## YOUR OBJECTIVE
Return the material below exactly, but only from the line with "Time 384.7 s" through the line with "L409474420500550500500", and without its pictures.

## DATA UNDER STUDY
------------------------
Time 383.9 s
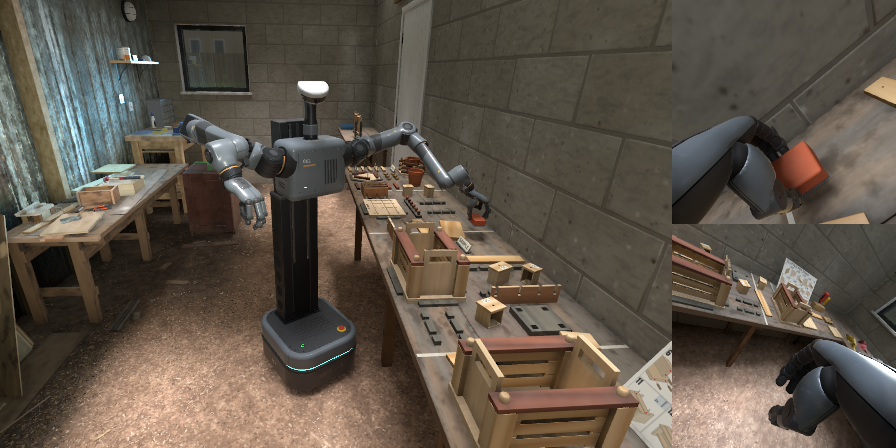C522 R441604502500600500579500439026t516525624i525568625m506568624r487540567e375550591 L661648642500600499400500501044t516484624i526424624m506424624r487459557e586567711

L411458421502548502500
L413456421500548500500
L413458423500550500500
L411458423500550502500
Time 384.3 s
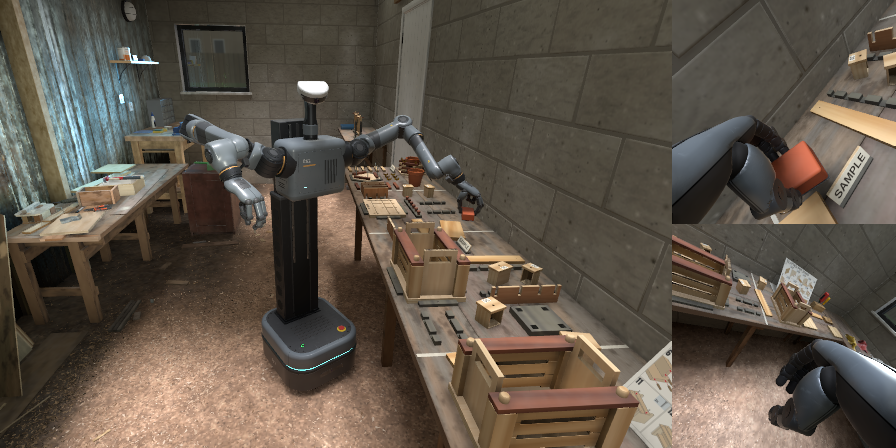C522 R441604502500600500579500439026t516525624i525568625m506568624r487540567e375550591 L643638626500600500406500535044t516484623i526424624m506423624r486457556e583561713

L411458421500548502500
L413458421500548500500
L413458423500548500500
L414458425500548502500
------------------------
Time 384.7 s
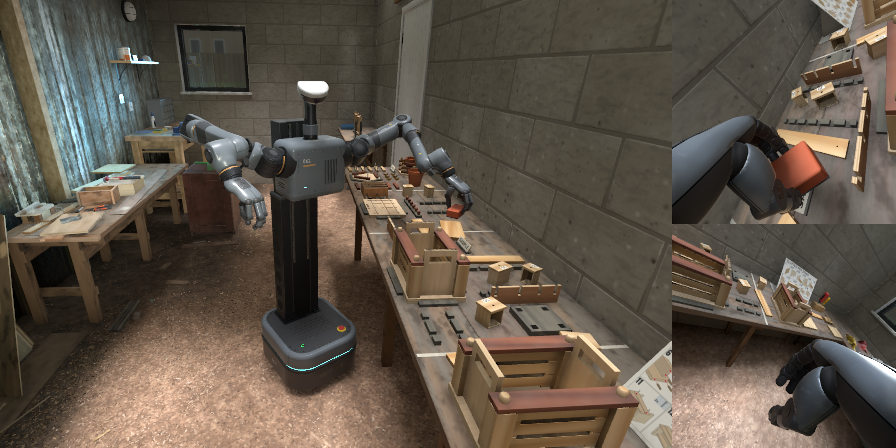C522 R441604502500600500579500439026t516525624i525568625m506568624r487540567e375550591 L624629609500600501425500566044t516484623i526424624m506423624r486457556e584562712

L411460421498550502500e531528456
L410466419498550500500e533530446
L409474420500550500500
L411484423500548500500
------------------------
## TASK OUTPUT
Time 384.7 s
C522 R441604502500600500579500439026t516525624i525568625m506568624r487540567e375550591 L624629609500600501425500566044t516484623i526424624m506423624r486457556e584562712

L411460421498550502500e531528456
L410466419498550500500e533530446
L409474420500550500500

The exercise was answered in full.